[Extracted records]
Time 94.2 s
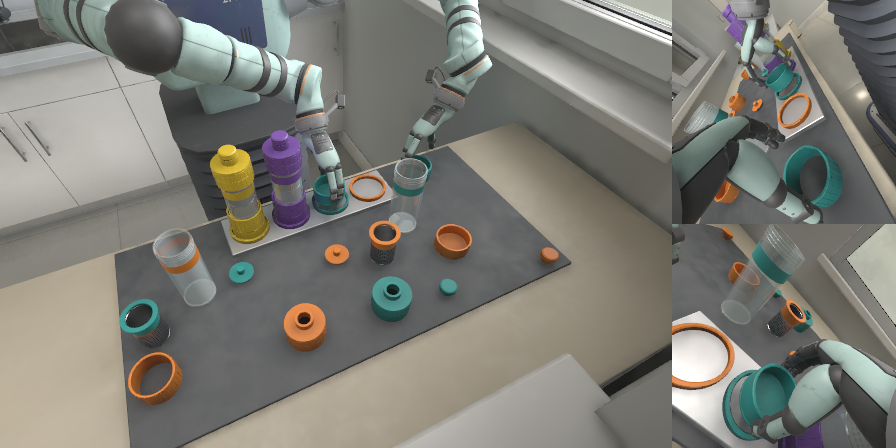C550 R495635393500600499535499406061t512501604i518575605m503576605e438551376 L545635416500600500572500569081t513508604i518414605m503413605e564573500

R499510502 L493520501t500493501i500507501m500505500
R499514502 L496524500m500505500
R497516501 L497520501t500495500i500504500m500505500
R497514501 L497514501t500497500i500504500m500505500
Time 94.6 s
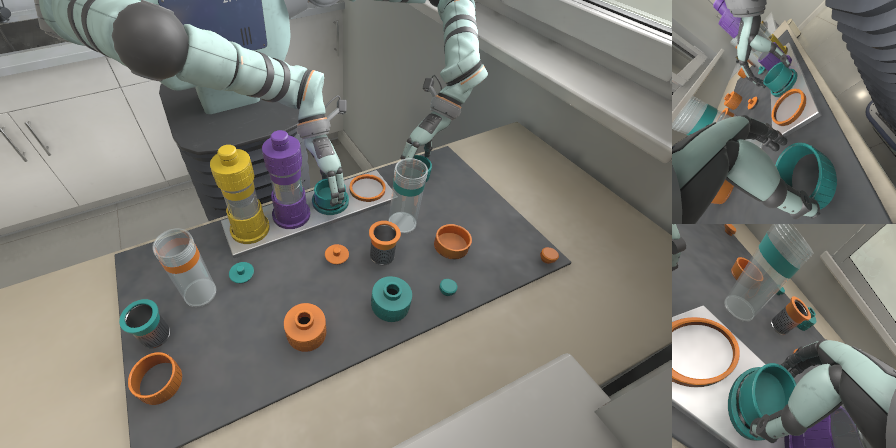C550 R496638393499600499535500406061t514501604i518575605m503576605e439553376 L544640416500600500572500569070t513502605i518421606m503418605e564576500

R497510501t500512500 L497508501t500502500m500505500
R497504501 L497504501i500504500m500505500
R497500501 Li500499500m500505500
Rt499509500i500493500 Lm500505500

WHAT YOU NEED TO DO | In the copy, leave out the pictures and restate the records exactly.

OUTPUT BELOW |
Time 94.2 s
C550 R495635393500600499535499406061t512501604i518575605m503576605e438551376 L545635416500600500572500569081t513508604i518414605m503413605e564573500

R499510502 L493520501t500493501i500507501m500505500
R499514502 L496524500m500505500
R497516501 L497520501t500495500i500504500m500505500
R497514501 L497514501t500497500i500504500m500505500
Time 94.6 s
C550 R496638393499600499535500406061t514501604i518575605m503576605e439553376 L544640416500600500572500569070t513502605i518421606m503418605e564576500

R497510501t500512500 L497508501t500502500m500505500
R497504501 L497504501i500504500m500505500
R497500501 Li500499500m500505500
Rt499509500i500493500 Lm500505500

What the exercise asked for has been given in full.